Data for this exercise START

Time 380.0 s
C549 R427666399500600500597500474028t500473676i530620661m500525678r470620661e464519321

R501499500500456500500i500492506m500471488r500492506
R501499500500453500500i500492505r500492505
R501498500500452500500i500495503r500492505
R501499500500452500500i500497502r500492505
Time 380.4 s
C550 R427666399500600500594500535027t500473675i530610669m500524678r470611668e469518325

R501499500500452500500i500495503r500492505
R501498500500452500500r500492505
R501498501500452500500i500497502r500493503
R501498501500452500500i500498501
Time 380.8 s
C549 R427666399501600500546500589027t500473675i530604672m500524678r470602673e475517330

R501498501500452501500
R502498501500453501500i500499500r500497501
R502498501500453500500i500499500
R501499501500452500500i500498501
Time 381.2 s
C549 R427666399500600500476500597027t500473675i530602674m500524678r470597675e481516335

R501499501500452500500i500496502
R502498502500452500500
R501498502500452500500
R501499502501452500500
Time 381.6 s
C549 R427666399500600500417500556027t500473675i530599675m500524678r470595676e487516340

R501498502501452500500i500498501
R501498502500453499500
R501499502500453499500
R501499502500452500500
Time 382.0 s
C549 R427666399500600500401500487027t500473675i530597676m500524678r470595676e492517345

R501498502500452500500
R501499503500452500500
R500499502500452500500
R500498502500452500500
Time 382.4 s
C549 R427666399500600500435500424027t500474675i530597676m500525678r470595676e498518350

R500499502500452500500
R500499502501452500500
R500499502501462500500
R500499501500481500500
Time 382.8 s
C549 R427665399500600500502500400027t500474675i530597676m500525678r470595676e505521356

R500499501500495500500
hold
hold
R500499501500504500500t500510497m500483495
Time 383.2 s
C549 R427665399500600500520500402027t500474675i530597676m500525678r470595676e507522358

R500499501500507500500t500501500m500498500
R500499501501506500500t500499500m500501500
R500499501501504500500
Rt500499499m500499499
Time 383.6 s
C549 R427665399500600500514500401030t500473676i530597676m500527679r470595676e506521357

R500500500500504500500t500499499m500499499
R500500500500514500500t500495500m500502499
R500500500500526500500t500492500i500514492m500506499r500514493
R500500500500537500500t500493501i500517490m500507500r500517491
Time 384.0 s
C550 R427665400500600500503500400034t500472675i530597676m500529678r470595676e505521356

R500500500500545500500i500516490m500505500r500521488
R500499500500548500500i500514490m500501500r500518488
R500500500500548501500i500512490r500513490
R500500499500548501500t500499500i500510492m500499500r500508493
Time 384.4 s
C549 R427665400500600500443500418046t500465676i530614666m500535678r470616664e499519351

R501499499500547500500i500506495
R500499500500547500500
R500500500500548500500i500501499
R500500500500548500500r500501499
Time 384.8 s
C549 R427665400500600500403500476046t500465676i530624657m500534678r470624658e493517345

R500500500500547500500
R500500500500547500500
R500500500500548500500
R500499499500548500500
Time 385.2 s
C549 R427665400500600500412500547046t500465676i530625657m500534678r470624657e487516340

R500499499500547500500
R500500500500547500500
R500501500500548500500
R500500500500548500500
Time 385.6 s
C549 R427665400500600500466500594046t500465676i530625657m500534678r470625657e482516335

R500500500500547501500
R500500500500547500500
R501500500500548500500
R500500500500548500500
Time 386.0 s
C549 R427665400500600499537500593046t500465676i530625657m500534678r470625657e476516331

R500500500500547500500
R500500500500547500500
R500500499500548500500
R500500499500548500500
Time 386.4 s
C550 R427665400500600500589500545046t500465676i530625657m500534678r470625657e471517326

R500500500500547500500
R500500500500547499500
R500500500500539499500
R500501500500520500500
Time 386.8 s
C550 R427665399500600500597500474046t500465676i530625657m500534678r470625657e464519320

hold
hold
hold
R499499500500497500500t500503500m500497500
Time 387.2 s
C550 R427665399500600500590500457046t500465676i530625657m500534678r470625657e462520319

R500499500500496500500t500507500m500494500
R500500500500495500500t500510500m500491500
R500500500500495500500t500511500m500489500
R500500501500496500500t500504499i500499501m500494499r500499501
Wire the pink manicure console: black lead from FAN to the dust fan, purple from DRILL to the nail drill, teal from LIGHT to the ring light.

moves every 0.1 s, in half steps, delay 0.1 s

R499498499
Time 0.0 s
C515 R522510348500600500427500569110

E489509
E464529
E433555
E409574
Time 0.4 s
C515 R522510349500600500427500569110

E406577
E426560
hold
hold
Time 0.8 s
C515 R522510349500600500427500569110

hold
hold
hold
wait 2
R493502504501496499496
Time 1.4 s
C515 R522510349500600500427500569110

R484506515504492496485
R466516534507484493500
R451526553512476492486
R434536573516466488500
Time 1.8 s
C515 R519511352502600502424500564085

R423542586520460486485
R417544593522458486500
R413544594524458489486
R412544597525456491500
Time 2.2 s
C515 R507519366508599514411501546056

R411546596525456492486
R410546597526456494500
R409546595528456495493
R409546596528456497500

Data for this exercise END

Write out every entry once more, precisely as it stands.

Time 380.0 s
C549 R427666399500600500597500474028t500473676i530620661m500525678r470620661e464519321

R501499500500456500500i500492506m500471488r500492506
R501499500500453500500i500492505r500492505
R501498500500452500500i500495503r500492505
R501499500500452500500i500497502r500492505
Time 380.4 s
C550 R427666399500600500594500535027t500473675i530610669m500524678r470611668e469518325

R501499500500452500500i500495503r500492505
R501498500500452500500r500492505
R501498501500452500500i500497502r500493503
R501498501500452500500i500498501
Time 380.8 s
C549 R427666399501600500546500589027t500473675i530604672m500524678r470602673e475517330

R501498501500452501500
R502498501500453501500i500499500r500497501
R502498501500453500500i500499500
R501499501500452500500i500498501
Time 381.2 s
C549 R427666399500600500476500597027t500473675i530602674m500524678r470597675e481516335

R501499501500452500500i500496502
R502498502500452500500
R501498502500452500500
R501499502501452500500
Time 381.6 s
C549 R427666399500600500417500556027t500473675i530599675m500524678r470595676e487516340

R501498502501452500500i500498501
R501498502500453499500
R501499502500453499500
R501499502500452500500
Time 382.0 s
C549 R427666399500600500401500487027t500473675i530597676m500524678r470595676e492517345

R501498502500452500500
R501499503500452500500
R500499502500452500500
R500498502500452500500
Time 382.4 s
C549 R427666399500600500435500424027t500474675i530597676m500525678r470595676e498518350

R500499502500452500500
R500499502501452500500
R500499502501462500500
R500499501500481500500
Time 382.8 s
C549 R427665399500600500502500400027t500474675i530597676m500525678r470595676e505521356

R500499501500495500500
hold
hold
R500499501500504500500t500510497m500483495
Time 383.2 s
C549 R427665399500600500520500402027t500474675i530597676m500525678r470595676e507522358

R500499501500507500500t500501500m500498500
R500499501501506500500t500499500m500501500
R500499501501504500500
Rt500499499m500499499
Time 383.6 s
C549 R427665399500600500514500401030t500473676i530597676m500527679r470595676e506521357

R500500500500504500500t500499499m500499499
R500500500500514500500t500495500m500502499
R500500500500526500500t500492500i500514492m500506499r500514493
R500500500500537500500t500493501i500517490m500507500r500517491
Time 384.0 s
C550 R427665400500600500503500400034t500472675i530597676m500529678r470595676e505521356

R500500500500545500500i500516490m500505500r500521488
R500499500500548500500i500514490m500501500r500518488
R500500500500548501500i500512490r500513490
R500500499500548501500t500499500i500510492m500499500r500508493
Time 384.4 s
C549 R427665400500600500443500418046t500465676i530614666m500535678r470616664e499519351

R501499499500547500500i500506495
R500499500500547500500
R500500500500548500500i500501499
R500500500500548500500r500501499
Time 384.8 s
C549 R427665400500600500403500476046t500465676i530624657m500534678r470624658e493517345

R500500500500547500500
R500500500500547500500
R500500500500548500500
R500499499500548500500
Time 385.2 s
C549 R427665400500600500412500547046t500465676i530625657m500534678r470624657e487516340

R500499499500547500500
R500500500500547500500
R500501500500548500500
R500500500500548500500
Time 385.6 s
C549 R427665400500600500466500594046t500465676i530625657m500534678r470625657e482516335

R500500500500547501500
R500500500500547500500
R501500500500548500500
R500500500500548500500
Time 386.0 s
C549 R427665400500600499537500593046t500465676i530625657m500534678r470625657e476516331

R500500500500547500500
R500500500500547500500
R500500499500548500500
R500500499500548500500
Time 386.4 s
C550 R427665400500600500589500545046t500465676i530625657m500534678r470625657e471517326

R500500500500547500500
R500500500500547499500
R500500500500539499500
R500501500500520500500
Time 386.8 s
C550 R427665399500600500597500474046t500465676i530625657m500534678r470625657e464519320

hold
hold
hold
R499499500500497500500t500503500m500497500
Time 387.2 s
C550 R427665399500600500590500457046t500465676i530625657m500534678r470625657e462520319

R500499500500496500500t500507500m500494500
R500500500500495500500t500510500m500491500
R500500500500495500500t500511500m500489500
R500500501500496500500t500504499i500499501m500494499r500499501
Wire the pink manicure console: black lead from FAN to the dust fan, purple from DRILL to the nail drill, teal from LIGHT to the ring light.

moves every 0.1 s, in half steps, delay 0.1 s

R499498499
Time 0.0 s
C515 R522510348500600500427500569110

E489509
E464529
E433555
E409574
Time 0.4 s
C515 R522510349500600500427500569110

E406577
E426560
hold
hold
Time 0.8 s
C515 R522510349500600500427500569110

hold
hold
hold
wait 2
R493502504501496499496
Time 1.4 s
C515 R522510349500600500427500569110

R484506515504492496485
R466516534507484493500
R451526553512476492486
R434536573516466488500
Time 1.8 s
C515 R519511352502600502424500564085

R423542586520460486485
R417544593522458486500
R413544594524458489486
R412544597525456491500
Time 2.2 s
C515 R507519366508599514411501546056

R411546596525456492486
R410546597526456494500
R409546595528456495493
R409546596528456497500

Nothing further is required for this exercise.